During our secondary research, we found another interesting recent paper. The authors defined database operations coordinated by the application as ad hoc transactions. In other words, ad hoc transaction logic implements concurrency control on the application side. They checked 8 popular open-source web applications and found 91 ad hoc transactions, 71 of which played critical roles. 53 of them had correctness issues. We believe this adheres to the point that concurrency control is sophisticated, and even seasoned developers regularly make concurrency bugs.
There is another important concern related to the weak isolation level set by default. In many DBMSs (PostgreSQL in particular) serializable transactions are serialized only with other serializable transactions.
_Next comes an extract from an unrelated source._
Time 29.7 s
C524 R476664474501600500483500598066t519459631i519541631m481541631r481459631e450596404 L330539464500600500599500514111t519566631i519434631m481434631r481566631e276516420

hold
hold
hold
If your application has a bunch of transactions with weak isolation levels and you add a new one where you need serialization, you will have to review existing transactions to find the ones where you must “promote” the isolation level. Since applications usually have tons of transactions, it’s easy to overlook the needed ones.
Now, let’s try to understand the performance impact of serialization. Surprisingly, there are many more stories and publications about bugs caused by weak isolation levels than cases where stronger isolation levels caused impractically low performance.
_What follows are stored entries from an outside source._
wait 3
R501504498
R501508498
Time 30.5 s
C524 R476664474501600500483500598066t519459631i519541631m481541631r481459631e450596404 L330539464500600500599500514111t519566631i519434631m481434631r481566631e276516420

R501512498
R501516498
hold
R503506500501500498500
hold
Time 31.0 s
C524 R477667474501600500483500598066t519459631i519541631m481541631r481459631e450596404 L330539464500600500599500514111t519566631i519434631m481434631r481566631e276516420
This paper describes an initial serializable snapshot isolation (SSI, which is another name for “serializable”) implementation in Postgres. The authors concluded that “serializable” performs only slightly below “repeatable read.” In practice, there are situations where serialization failures cause retries and performance degradation, but these cases, unlike concurrency bugs, can be solved relatively easily.
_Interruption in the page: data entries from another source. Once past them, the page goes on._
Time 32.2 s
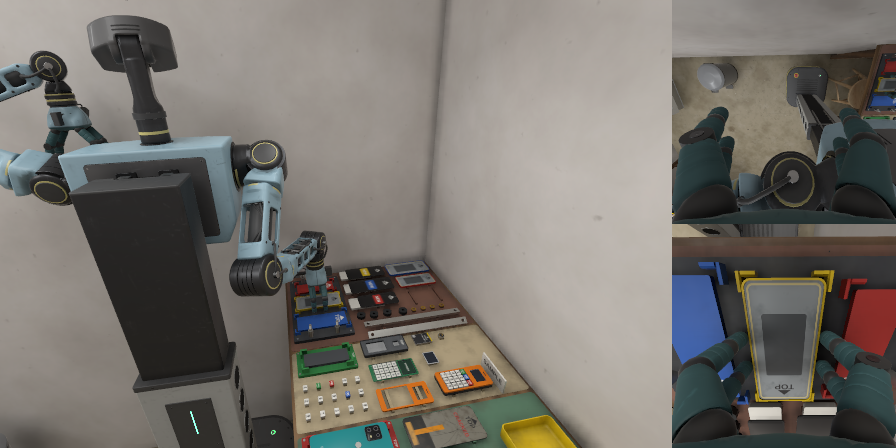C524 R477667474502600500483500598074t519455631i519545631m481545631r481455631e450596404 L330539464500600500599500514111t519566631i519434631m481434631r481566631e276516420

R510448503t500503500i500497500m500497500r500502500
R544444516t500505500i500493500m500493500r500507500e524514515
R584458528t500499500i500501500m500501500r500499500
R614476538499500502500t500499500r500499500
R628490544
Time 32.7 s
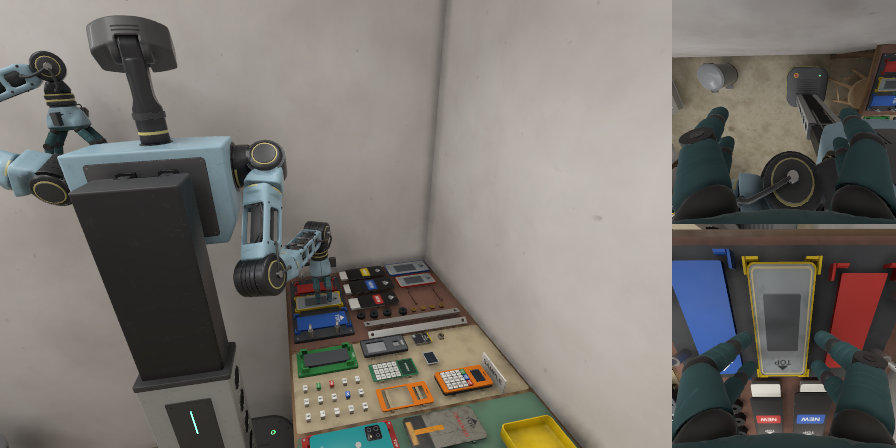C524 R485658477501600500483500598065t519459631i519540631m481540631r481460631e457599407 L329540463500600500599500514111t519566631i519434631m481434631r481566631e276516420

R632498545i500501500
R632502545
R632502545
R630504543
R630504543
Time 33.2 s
The only reasonable comparison of “repeatable read” vs. “read committed” we have found is this outdated post by Percona. They concluded that there is almost no difference between these two modes under TPC-C load (the industry-standard OLTP benchmark). We believe that the absence of fresh publications on this topic supports this conclusion.
Modern research clearly shows that concurrency bugs caused by weak isolation levels are not rare. They account for about 20% of all bugs related to database transactions. Researchers have identified isolation-related concurrency bugs in many popular open-source web applications. Moreover, these bugs often cause security vulnerabilities, which attackers have already exploited.
On the other hand, we found no evidence that the strongest “serializable” level has significantly worse performance. In particular, CockroachDB and YDB use the serializable isolation level as default and demonstrate decent performance even when compared to PostgreSQL.
There is ongoing research on solid tools to simplify the detection of concurrency bugs. Conversely, performance testing is a well-established engineering area. In practice, this means that if you choose a strong isolation level by default, you can easily use performance tests to determine if optimization is required. But with weak isolation levels, you end up reasoning about correctness, and concurrency bugs in database applications are really hard to find. As noted by C.A.R. Hoare in his ACM Turing Award Lecture: “There are two ways of constructing a software design: One way is to make it so simple that there are obviously no deficiencies and the other way is to make it so complicated that there are no obvious deficiencies.”
Thus, you might really want to consider switching to “serializable” as the default isolation level.